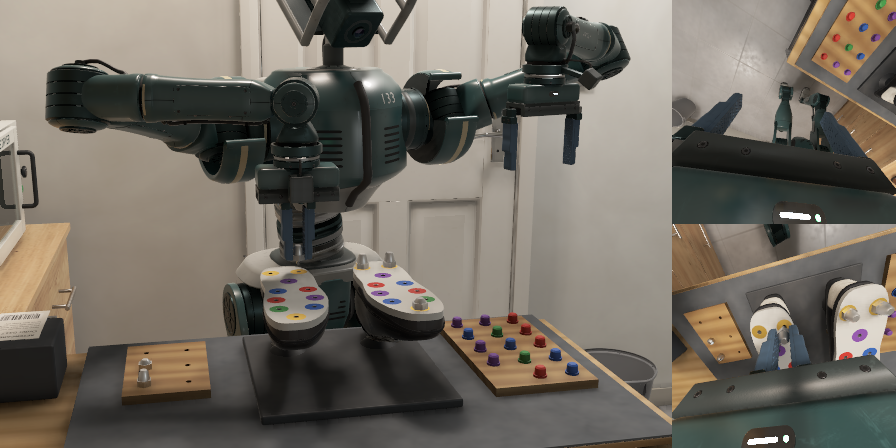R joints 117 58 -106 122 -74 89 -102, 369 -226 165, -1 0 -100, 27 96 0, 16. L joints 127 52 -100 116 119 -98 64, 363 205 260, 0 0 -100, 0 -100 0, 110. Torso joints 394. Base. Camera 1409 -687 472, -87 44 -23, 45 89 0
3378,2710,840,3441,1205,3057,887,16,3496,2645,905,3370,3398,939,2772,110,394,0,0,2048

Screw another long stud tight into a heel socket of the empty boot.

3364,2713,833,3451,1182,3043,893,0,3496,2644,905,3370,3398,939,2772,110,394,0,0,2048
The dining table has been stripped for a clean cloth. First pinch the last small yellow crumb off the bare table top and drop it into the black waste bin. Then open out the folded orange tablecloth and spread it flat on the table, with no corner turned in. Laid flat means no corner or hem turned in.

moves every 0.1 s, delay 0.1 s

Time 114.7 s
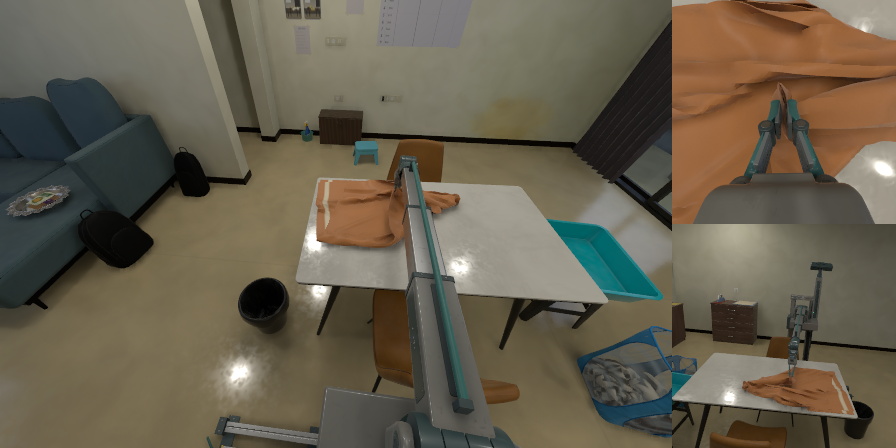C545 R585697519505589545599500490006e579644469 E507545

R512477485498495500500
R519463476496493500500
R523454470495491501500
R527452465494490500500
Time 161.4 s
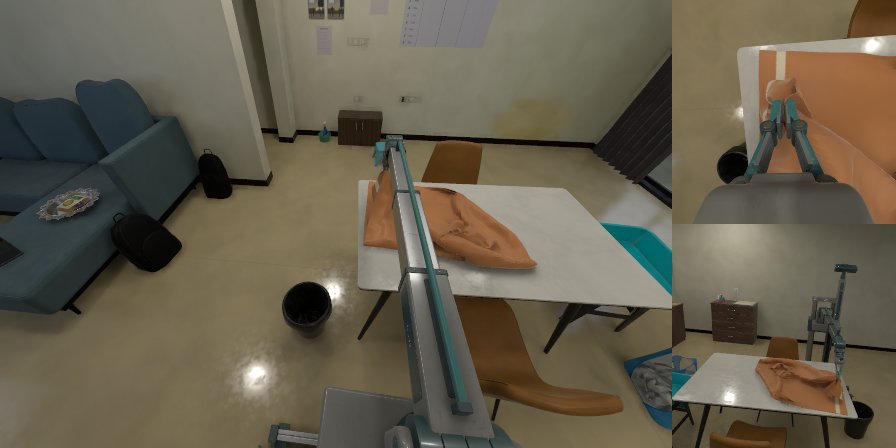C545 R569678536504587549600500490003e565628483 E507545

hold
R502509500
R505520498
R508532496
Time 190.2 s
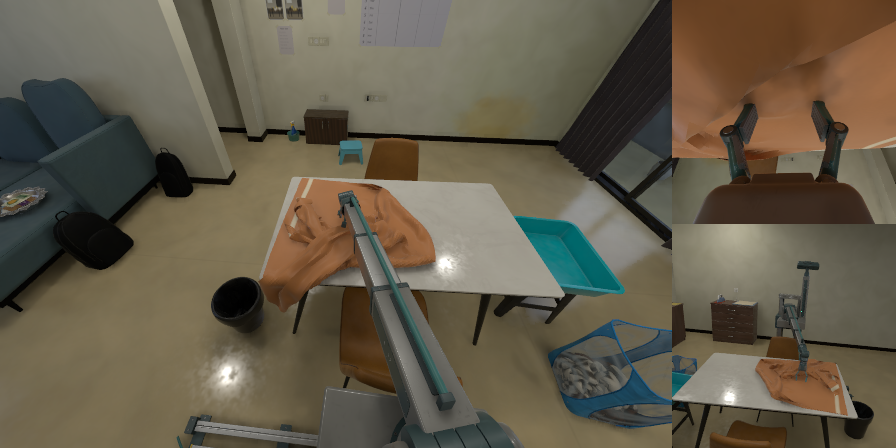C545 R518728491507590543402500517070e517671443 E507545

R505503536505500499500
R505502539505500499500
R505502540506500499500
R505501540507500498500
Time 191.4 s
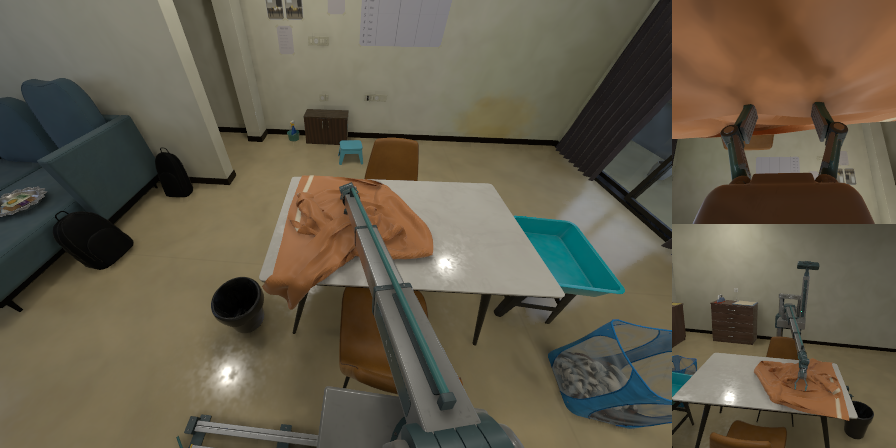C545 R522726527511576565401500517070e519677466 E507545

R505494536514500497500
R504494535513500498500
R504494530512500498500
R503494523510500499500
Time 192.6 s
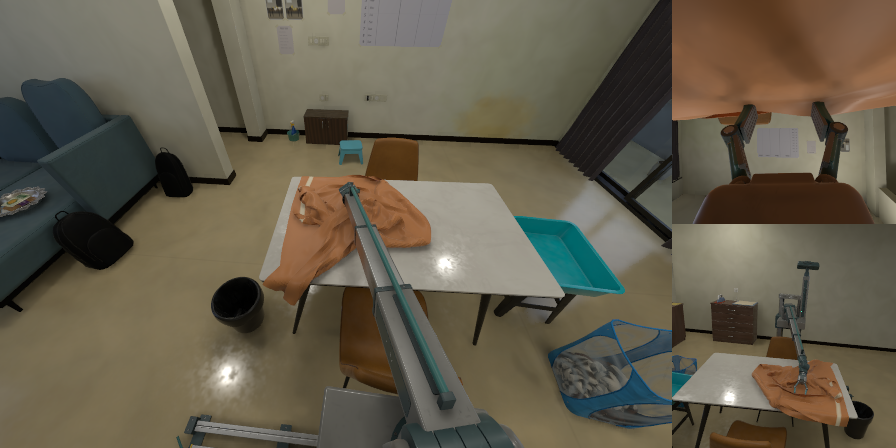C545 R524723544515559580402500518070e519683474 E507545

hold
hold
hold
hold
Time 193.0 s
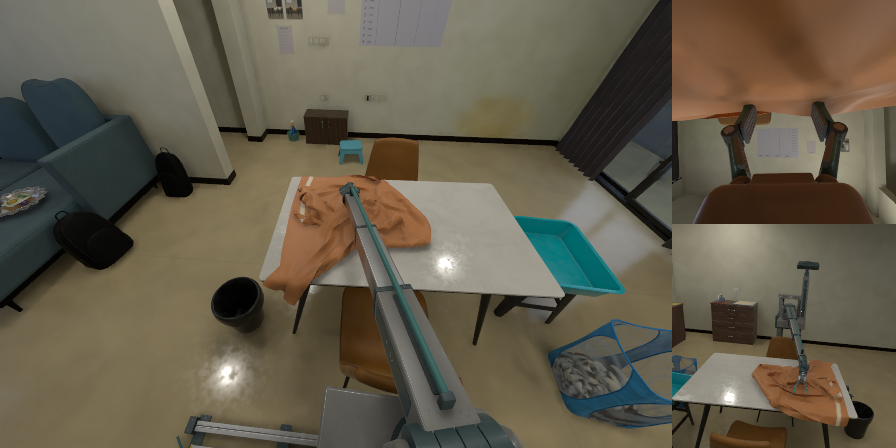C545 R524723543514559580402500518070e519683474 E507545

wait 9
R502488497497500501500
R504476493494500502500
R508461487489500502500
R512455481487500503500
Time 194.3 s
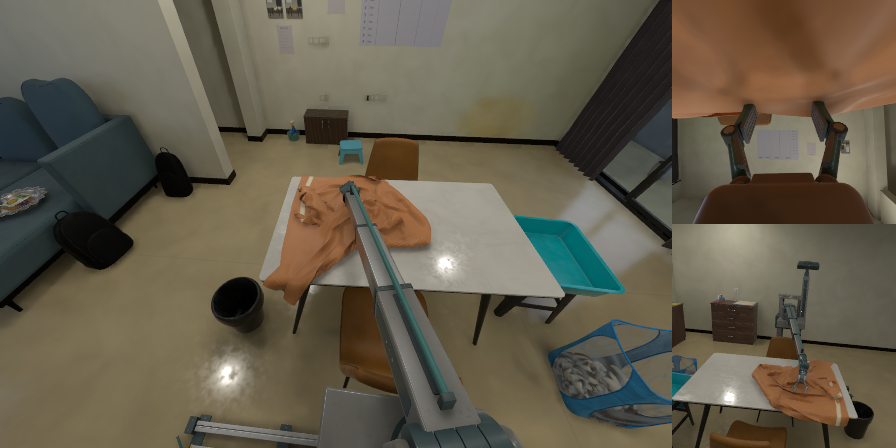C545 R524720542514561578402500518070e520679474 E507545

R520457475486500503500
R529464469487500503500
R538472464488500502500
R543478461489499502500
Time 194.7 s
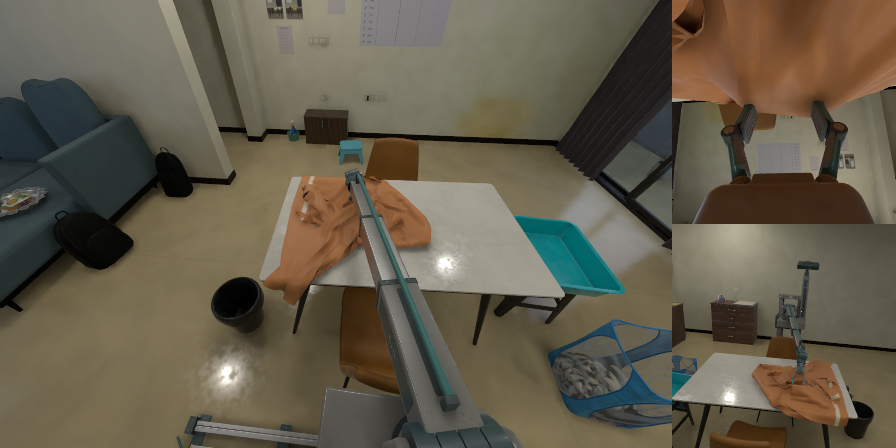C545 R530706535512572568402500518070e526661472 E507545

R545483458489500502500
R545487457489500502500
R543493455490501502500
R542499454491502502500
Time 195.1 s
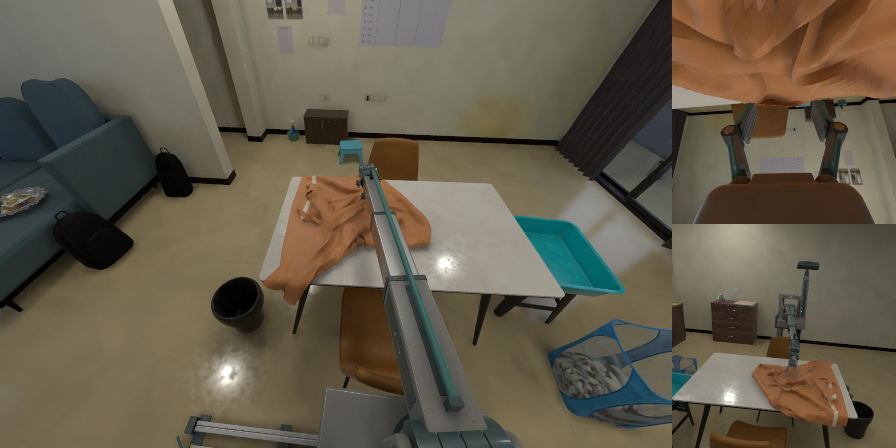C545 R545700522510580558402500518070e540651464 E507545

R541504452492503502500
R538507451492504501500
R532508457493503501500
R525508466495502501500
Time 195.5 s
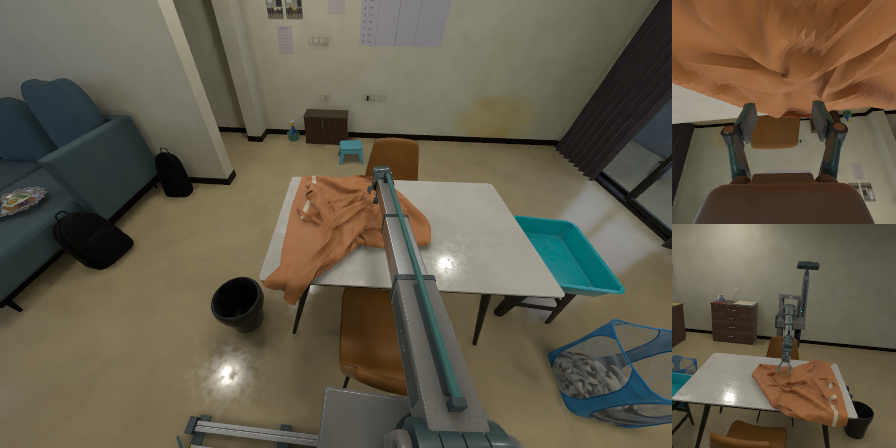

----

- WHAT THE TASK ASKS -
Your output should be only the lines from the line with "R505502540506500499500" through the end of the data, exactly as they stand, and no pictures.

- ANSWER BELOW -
R505502540506500499500
R505501540507500498500
Time 191.4 s
C545 R522726527511576565401500517070e519677466 E507545

R505494536514500497500
R504494535513500498500
R504494530512500498500
R503494523510500499500
Time 192.6 s
C545 R524723544515559580402500518070e519683474 E507545

hold
hold
hold
hold
Time 193.0 s
C545 R524723543514559580402500518070e519683474 E507545

wait 9
R502488497497500501500
R504476493494500502500
R508461487489500502500
R512455481487500503500
Time 194.3 s
C545 R524720542514561578402500518070e520679474 E507545

R520457475486500503500
R529464469487500503500
R538472464488500502500
R543478461489499502500
Time 194.7 s
C545 R530706535512572568402500518070e526661472 E507545

R545483458489500502500
R545487457489500502500
R543493455490501502500
R542499454491502502500
Time 195.1 s
C545 R545700522510580558402500518070e540651464 E507545

R541504452492503502500
R538507451492504501500
R532508457493503501500
R525508466495502501500
Time 195.5 s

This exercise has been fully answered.